This post is my entry for the Educational Development Program: Build Apps with Google AI Studio.
What I Developed
I developed MockupGen, an app that transforms amateur product photos into professional-looking mockups for e-commerce. For Shopify store managers or casual sellers looking to sell a product, it's difficult to achieve professional-looking photos without a photo studio.
MockupGen solves this problem: you upload a product photo taken with your phone, select a background style (white studio, lifestyle scene, outdoor, desktop, or gradient), and the app takes care of the rest. I used Gemini to analyze the uploaded image and generate an optimized product description. Then, Image's background swap editing tool replaced it with a professional background, keeping the product intact and transforming everything around it.
Key Instructions for Creating the Application:
Create an application called MockupGen that transforms amateur product photos into professional e-commerce mockups. The user uploads a product photo and selects a background style from options such as: pristine white studio, lifestyle kitchen scene, outdoor natural environment, minimalist desktop, or gradient background. Use Gemini to analyze the uploaded image and generate an optimized product description. Then, use the background swap feature to replace the product photo's background with the selected professional setting. Display the original and transformed images side-by-side, with a download button for the result and a "Try Another Style" button to regenerate with a different background.
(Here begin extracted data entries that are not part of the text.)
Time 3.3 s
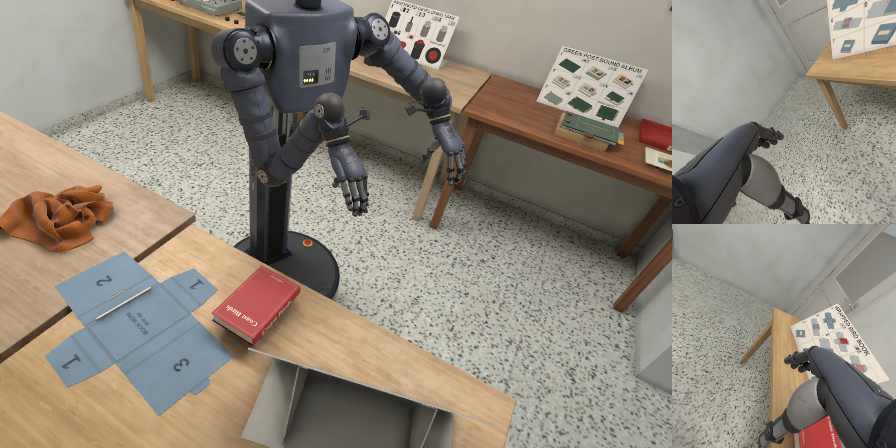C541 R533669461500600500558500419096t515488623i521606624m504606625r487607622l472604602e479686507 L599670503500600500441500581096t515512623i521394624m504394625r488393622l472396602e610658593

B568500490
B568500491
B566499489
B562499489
The user interface should be clean, modern, and in dark mode.
Relevant Aspects
After the initial generation, I iterated on the interface to add more background styles. During iteration, I realized that it didn't accurately reflect the product's proportions.
To correct this, I applied this solution:
I need to correct the product fidelity in the mockup results. Please make these changes:
1. Automatically detect and preserve the aspect ratio of the original image for the output.
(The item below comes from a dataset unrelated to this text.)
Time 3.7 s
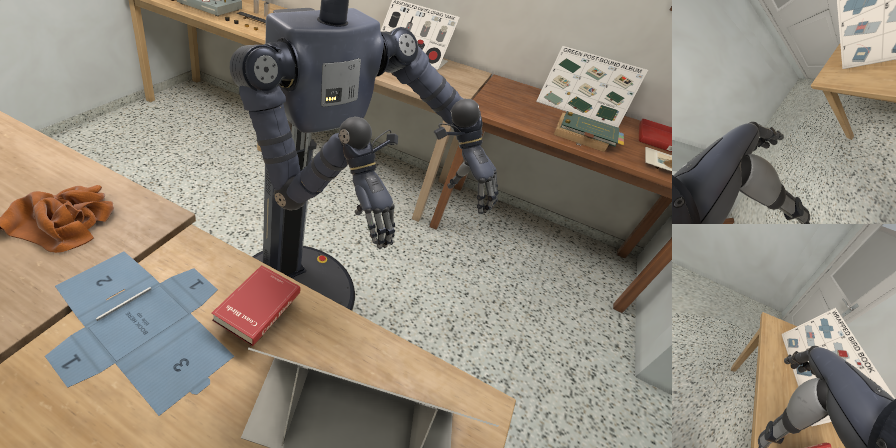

2. When calling the Image API to swap the background, add explicit instructions to the message to preserve the exact colors, proportions, shape, and details of the original product. The product should look identical to the original; only the background should change.
3. Add a note to the message sent to Image: "Do not modify, recolor, reshape, or alter the product in any way. Only replace the surrounding background."
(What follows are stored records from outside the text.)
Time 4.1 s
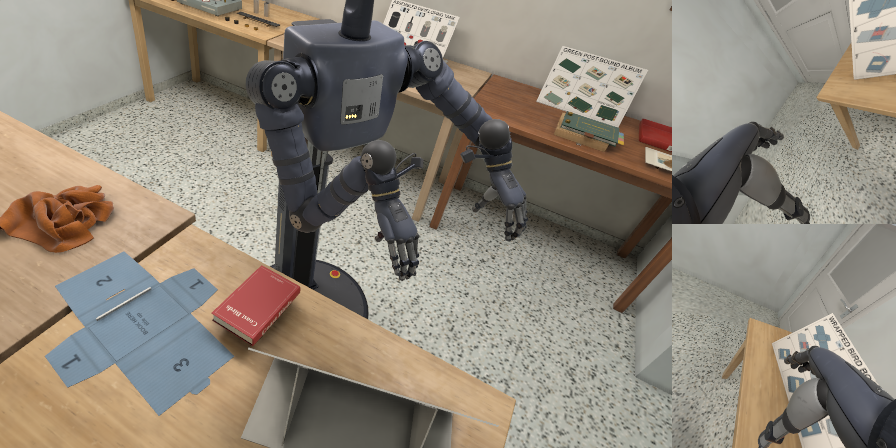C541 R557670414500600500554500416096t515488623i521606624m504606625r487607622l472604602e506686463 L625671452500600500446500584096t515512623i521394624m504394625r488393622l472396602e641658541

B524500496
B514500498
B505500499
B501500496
4. Before generating, use Gemini to describe the product in detail (exact colors, materials, dimensions, and distinctive features) and include that description in the Image message as a constraint to maintain product accuracy.
But it didn't work; the result remained the same. The solution was to switch to native Gemini for image generation. Gemini 3 Flash has image editing capabilities (Nano Banana) that accepts reference images and tends to better preserve the original.
Switch from Imagen background swap to using Gemini's native image
editing. Send the uploaded product photo as a reference image to
Gemini with a prompt like: "Take this exact product [1] and place
it in a [selected background style]. Keep the product exactly as
it appears in the reference image — same colors, same proportions,
same details. Only change the background environment. The product
should look photorealistic and properly scaled in the new setting."
It´s a huge difference:
Demo
My Experience
The most valuable aspect of this program was understanding how to easily chain multiple AI models together. Getting them to work together taught me a lot about instruction engineering at every stage of the creation process.
What surprised me most was the importance of the initial instruction when using the creation function and how to address functions that don't return a good result. By specifying the user flow (load, select style, transform, compare in parallel), the result was much better. This reinforced something we see everywhere and that is very important to understand: the quality of the instructions directly determines the quality of the results.
An interesting challenge I encountered was product fidelity. My first version used Image background swapping, but it constantly altered the product's colors and proportions. After iterating, I switched to Gemini's native image editing (Nano Banana) with reference images, which preserved the original product much more faithfully. This taught me that choosing the right model for each task is just as important as writing good prompts. Sometimes, the solution isn't better instructions, but a better tool.
A few months ago, I collaborated on the development of an e-commerce store, and I see great potential in tools like this. Product photography is one of the biggest hurdles for small retailers, and being able to prototype a solution like MockupGen in minutes with AI Studio is a glimpse into how we'll develop software in the future.